L'ÉCOLE SUPÉRIEURE DE GUERRE DANS LES ANNÉES 1967-1969
En 1976, le général d'armée
USUREAU, ancien commandant de l'École supérieure de guerre, a rappelé, dans les
actes du Colloque du Centenaire de l’ESG 1876-1976, l’évolution donnée à
l’enseignement sous son commandement.
En prenant en septembre 1967 le commandement de l'École,
six ans après y avoir été professeur pendant quelques mois, et douze ans après
y avoir été stagiaire, j'ai noté les cinq points caractéristiques suivants :
1) Une ouverture très élargie sur l'extérieur, dans
l'enseignement général non militaire.
2) Une emprise accentuée de la pédagogie, des sciences humaines,
et surtout de la méthode de raisonnement.
3) La persistance d'études développées sur la guerre
insurrectionnelle et la guérilla, mais transposées en partie dans la Défense opérationnelle
du territoire (DOT).
4) Une doctrine tactique en pleine recherche,
inconfortablement assise, par la force des choses, entre deux chaises, qu'il
s'agisse du conventionnel et du nucléaire, ou des structures des grandes
unités.

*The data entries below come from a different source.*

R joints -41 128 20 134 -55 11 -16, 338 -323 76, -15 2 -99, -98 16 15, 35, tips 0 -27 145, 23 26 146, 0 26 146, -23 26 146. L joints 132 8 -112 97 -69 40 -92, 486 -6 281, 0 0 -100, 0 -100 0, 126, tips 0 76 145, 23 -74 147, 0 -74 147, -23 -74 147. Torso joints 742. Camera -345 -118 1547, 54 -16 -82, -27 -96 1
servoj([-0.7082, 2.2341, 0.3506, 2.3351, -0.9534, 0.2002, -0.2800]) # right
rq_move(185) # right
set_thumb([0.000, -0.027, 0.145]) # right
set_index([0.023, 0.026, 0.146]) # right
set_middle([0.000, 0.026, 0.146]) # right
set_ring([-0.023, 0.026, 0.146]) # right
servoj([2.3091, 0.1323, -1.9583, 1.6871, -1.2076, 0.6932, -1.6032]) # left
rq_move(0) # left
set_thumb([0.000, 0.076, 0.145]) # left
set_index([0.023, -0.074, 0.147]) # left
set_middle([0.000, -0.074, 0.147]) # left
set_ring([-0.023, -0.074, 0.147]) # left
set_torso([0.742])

Il en résultait une certaine confusion qui empêchait la nette
formulation d'une doctrine de tactique générale.
5) Un cours d'histoire trop limité au récit détaillé de
batailles ou de combats divers ; l'absence d'ouvertures sérieuses sur la
géopolitique ; le silence sur la stratégie.
Tels sont les cinq points que je veux évoquer. Je passerai
rapidement sur les trois premiers, pour m'étendre davantage sur les deux
derniers.
1 - Ouverture sur
l'extérieur, dans l'enseignement militaire général non militaire.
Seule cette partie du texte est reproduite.